Como um filme independente mudou uma geração de mães (e pais) e ajudou a desafiar a indústria da cesárea

Maurício Dehò Do UOL, em São Paulo
Elis Freitas/Divulgação

O nascimento de um filho é sempre um momento marcante na vida da família, principalmente da mulher. Mas em muitos casos a alegria pela chegada da nova vida vem acompanhada de violência e desrespeito.

Em 2013, o documentário "O Renascimento do Parto" mostrou o problema. Com uma linguagem simples, muitos depoimentos de especialistas e imagens de partos reais, o filme virou referência por revelar casos de violência obstétrica e expor mitos que levaram ao que foi chamado de indústria da cesárea, que transformaram muitas expectativas de nascimentos felizes em memórias de frustração e dor.

Nesta quinta, chega aos cinemas "O Renascimento do Parto 2", que intensifica o ar de denúncia e registra diversos momentos de violência em salas de parto pelo país.

Para falar sobre o problema, o UOL convidou algumas mulheres que passaram por essa violência e, após assistirem ao primeiro filme, lutaram por um parto mais humanizado. Essas são as suas histórias.
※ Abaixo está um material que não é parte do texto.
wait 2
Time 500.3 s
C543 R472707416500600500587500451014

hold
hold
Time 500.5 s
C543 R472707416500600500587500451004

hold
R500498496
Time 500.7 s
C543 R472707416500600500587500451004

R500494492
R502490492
Elas contam as suas histórias

Relatos de violência

Lela Betrão/Arquivo Pessoal

Luciana Carla Ferreira, de 39 anos, teve um primeiro parto normal, mas sofreu violência obstétrica. Para dar à luz Giulia, hoje com 5 anos, enfrentou uma gestação de risco, por conta de miomas. Apesar de querer parto normal, tinha recomendação de sua obstetra de fazer uma cesárea, o que acabou revertendo com uma plantonista, quando já estava em trabalho de parto.

Mesmo que tenha vindo pela via que queria, Luciana sentiu na pele o desrespeito e a violência de técnicas protocolares nos hospitais. Teve uma episiotomia (corte na vagina para, em tese, facilitar a saída do bebê) feita sem consulta e chegou a ser esquecida na sala de parto, quando se recuperava de uma hemorragia que a deixou desmaiada.
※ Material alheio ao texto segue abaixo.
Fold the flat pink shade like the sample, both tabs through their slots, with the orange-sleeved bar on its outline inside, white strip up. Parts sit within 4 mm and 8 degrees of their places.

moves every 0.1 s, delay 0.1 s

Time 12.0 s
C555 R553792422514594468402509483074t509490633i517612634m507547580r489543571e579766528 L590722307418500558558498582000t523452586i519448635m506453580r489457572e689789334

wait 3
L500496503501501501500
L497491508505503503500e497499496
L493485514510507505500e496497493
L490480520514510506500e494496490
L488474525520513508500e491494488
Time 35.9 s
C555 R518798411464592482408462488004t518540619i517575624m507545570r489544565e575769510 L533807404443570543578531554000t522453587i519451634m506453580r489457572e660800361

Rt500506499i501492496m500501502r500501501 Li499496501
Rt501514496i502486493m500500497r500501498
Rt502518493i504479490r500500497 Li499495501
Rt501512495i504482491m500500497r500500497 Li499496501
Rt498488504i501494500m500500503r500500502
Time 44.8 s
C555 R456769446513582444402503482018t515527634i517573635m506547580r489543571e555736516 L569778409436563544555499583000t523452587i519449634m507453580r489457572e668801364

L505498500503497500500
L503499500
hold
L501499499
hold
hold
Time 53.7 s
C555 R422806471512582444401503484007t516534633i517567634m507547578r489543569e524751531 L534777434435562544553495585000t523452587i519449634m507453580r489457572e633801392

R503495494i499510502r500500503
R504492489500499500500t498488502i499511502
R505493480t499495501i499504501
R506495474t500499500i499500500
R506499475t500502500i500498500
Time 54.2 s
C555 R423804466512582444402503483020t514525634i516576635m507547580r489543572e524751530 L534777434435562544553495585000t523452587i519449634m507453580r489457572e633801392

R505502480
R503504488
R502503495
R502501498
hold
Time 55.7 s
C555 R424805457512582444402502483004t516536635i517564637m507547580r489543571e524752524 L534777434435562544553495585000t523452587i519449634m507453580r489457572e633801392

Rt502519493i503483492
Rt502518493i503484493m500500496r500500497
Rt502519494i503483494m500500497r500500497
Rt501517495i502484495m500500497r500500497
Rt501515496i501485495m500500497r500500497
Na hora que o bebê saiu, eu já senti, como se tivesse saindo também do meu corpo. Ela (a médica) tinha me cortado. Ela tinha feito uma episiotomia em mim, não perguntou se podia fazer essa episio. Ela simplesmente me cortou. 
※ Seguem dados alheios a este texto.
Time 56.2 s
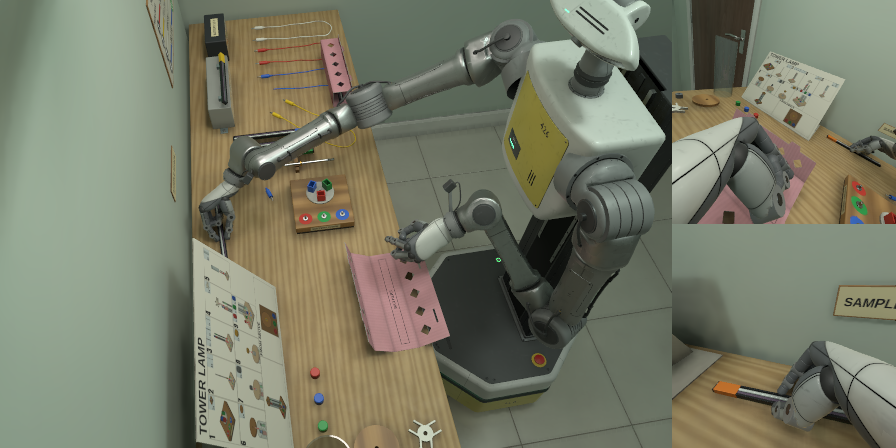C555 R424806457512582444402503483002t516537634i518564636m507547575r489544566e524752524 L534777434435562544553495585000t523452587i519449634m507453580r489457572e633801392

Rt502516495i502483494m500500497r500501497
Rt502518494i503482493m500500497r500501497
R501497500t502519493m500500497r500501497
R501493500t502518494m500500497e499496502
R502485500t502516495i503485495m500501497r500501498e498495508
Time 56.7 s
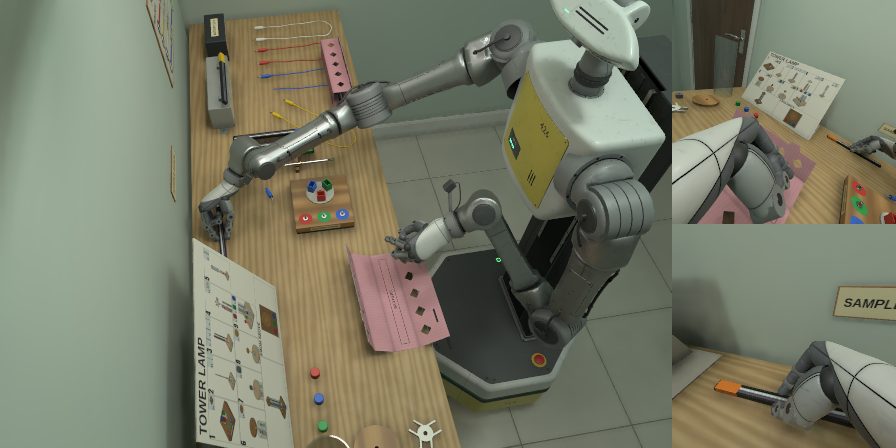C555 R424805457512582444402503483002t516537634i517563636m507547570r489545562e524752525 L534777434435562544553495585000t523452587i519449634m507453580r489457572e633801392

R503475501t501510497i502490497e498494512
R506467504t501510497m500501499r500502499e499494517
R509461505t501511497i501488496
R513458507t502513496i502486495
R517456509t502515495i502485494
Luciana deixou o parto achando que o problema era com seu corpo e sofreu de depressão pós parto. "Nunca tinha ouvido falar sobre violência obstétrica. Quando eu assisti ao filme eu entendi o que era o sistema de parto no Brasil e tudo aquilo que aconteceu comigo. Fui só um número na estatística".

Para o segundo filho, Kalel, hoje com 1 ano, ela teve uma equipe humanizada e conseguiu um parto como queria, ao lado do marido, André Nascimento. "Na primeira gestação foi tudo no susto. Nunca tive preparo, nunca busquei informação. É triste, mas hoje tenho orgulho de falar, porque eu podia estar no automático até hoje, podia não ter buscado a paternidade que exerço hoje. Precisou vir o Kalel para eu virar um pai melhor para a Giulia", diz Nascimento.

Arquivo Pessoal

Daniela Rabelo teve a sua primeira filha em uma cesárea agendada, antes das festas de fim de ano e na 38ª semana de gestação em um risco, então desconhecido por ela, de prematuridade. Sem saber que poderia aguardar até a 42ª semana, ela aceitou com naturalidade a sugestão do médico de agendar para 20 de dezembro a cesárea de Laura, hoje com 7 anos.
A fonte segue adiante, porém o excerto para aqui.